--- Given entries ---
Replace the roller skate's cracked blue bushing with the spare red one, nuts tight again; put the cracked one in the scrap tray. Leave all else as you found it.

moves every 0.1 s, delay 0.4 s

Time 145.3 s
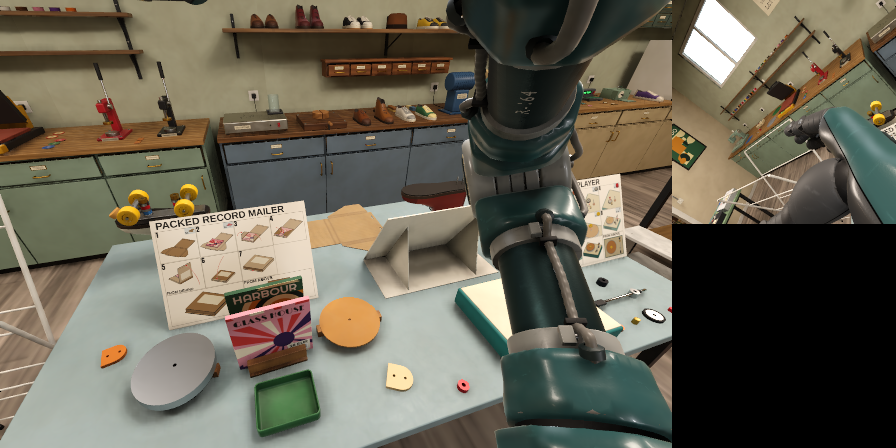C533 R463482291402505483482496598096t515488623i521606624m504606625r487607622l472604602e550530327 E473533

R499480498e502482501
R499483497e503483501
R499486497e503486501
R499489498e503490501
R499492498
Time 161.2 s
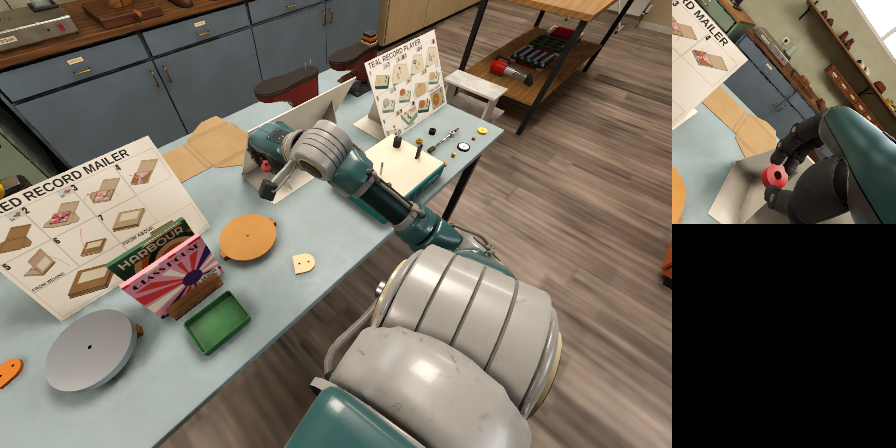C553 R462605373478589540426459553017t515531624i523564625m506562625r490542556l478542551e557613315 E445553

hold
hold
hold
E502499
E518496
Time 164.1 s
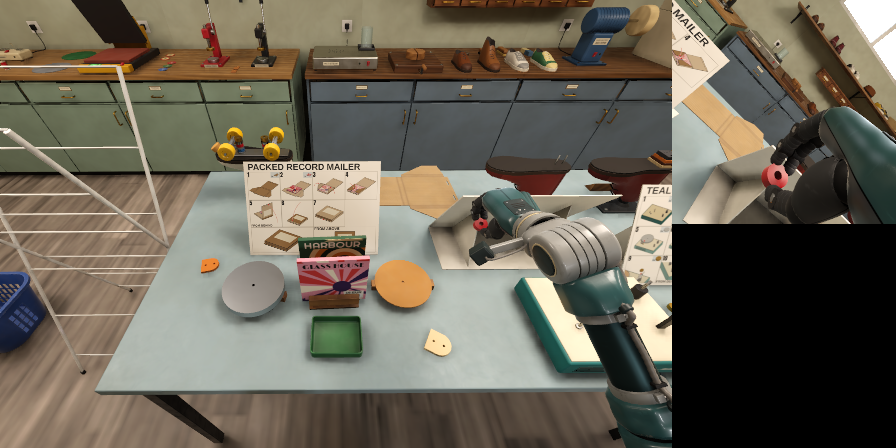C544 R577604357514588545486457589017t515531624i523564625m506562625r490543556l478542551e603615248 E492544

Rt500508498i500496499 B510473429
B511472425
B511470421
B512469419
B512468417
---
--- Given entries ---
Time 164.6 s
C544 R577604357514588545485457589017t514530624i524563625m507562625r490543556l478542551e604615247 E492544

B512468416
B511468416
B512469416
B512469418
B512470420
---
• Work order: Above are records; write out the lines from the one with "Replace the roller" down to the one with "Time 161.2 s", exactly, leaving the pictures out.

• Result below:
Replace the roller skate's cracked blue bushing with the spare red one, nuts tight again; put the cracked one in the scrap tray. Leave all else as you found it.

moves every 0.1 s, delay 0.4 s

Time 145.3 s
C533 R463482291402505483482496598096t515488623i521606624m504606625r487607622l472604602e550530327 E473533

R499480498e502482501
R499483497e503483501
R499486497e503486501
R499489498e503490501
R499492498
Time 161.2 s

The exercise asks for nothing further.